Spark源码剖析(二):任务分配(含源码)

SparkContext所做的准备

在SparkContext(这里基于Spark的版本是1.3.1)主要做的工作是:

1.创建SparkEnv,里面又一个很重要的对象ActorSystem

2.创建TaskScheduler,这里是根据提交的集群来创建相应的TaskScheduler

3.创建DAGScheduler

4.调用taskScheduler.start()方法启动

部分源码如下:

class SparkContext(config: SparkConf) extends Logging with ExecutorAllocationClient {
    //TODO 该方法创建了一个ActorSystem   private[spark] def createSparkEnv(
      conf: SparkConf,
      isLocal: Boolean,
      listenerBus: LiveListenerBus): SparkEnv = {
    SparkEnv.createDriverEnv(conf, isLocal, listenerBus)
  }

  // Create and start the scheduler   //TODO 创建一个TaskScheduler   private[spark] var (schedulerBackend, taskScheduler) =
    SparkContext.createTaskScheduler(this, master)
  //TODO 通过ActorSystem创建了一个Actor,这个心跳是Executors和DriverActor的心跳   private val heartbeatReceiver = env.actorSystem.actorOf(
    Props(new HeartbeatReceiver(taskScheduler)), "HeartbeatReceiver")
  @volatile private[spark] var dagScheduler: DAGScheduler = _
  try {
    //TODO 创建了一个DAGScheduler,以后用来把DAG切分成Stage     dagScheduler = new DAGScheduler(this)
  } catch {
    case e: Exception => {
      try {
        stop()
      } finally {
        throw new SparkException("Error while constructing DAGScheduler", e)
      }
    }
  }

  // start TaskScheduler after taskScheduler sets DAGScheduler reference in DAGScheduler's   // constructor   //TODO 启动taskScheduler   taskScheduler.start()
}

SparkContext内的创建TaskScheduler内部流程

这方法是在SparkContext的构造函数中创建,下面是部分源码:

//TODO 根据提交任务时指定的URL创建相应的TaskScheduler
  private def createTaskScheduler(sc: SparkContext,
      master: String): (SchedulerBackend, TaskScheduler) = 
      {
          //TODO spark的StandAlone模式
      case SPARK_REGEX(sparkUrl) =>
        //TODO 创建了一个TaskSchedulerImpl
        val scheduler = new TaskSchedulerImpl(sc)
        val masterUrls = sparkUrl.split(",").map("spark://" + _)
        //TODO 创建了一个SparkDeploySchedulerBackend
        val backend = new SparkDeploySchedulerBackend(scheduler, sc, masterUrls)
        //TODO 调用initialize创建调度器
        scheduler.initialize(backend)
        (backend, scheduler)
  }

这里根据相应的提交创建对应的TaskScheduler对象,然后创建一个SparkDeploySchedulerBacken对象,最后调用initialize()方法创建调度器,接下来我们来看一下创建调度器的内部方法发生了什么?

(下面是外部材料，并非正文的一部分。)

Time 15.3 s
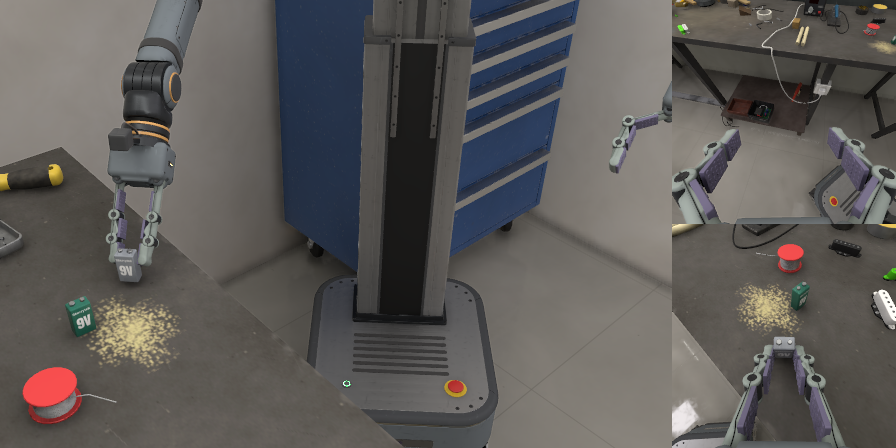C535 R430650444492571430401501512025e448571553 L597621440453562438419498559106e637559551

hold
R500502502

def initialize(backend: SchedulerBackend) {
    this.backend = backend
    // temporarily set rootPool name to empty
    rootPool = new Pool("", schedulingMode, 0, 0)
    schedulableBuilder = {
      schedulingMode match {
         //默认的调度模式是FIFO
        case SchedulingMode.FIFO =>
          new FIFOSchedulableBuilder(rootPool)
        case SchedulingMode.FAIR =>
          new FairSchedulableBuilder(rootPool, conf)
      }
    }
    schedulableBuilder.buildPools()
  }

可以看出,在内部方法里面选择的是调度模式,这里需要注意的是Spark默认的调度模式是FIFO.

启动TaskScheduler

在创建TaskScheduler方法以后,SparkContext构造器使用taskScheduler.start()启动任务调度器,接下来我们看一下内部发生了什么,这里需要注意的是,如果你看的并非Spark集群的实现,需要看的实现类是不不一样的;我在这里看的是TaskSchedulerImpl类。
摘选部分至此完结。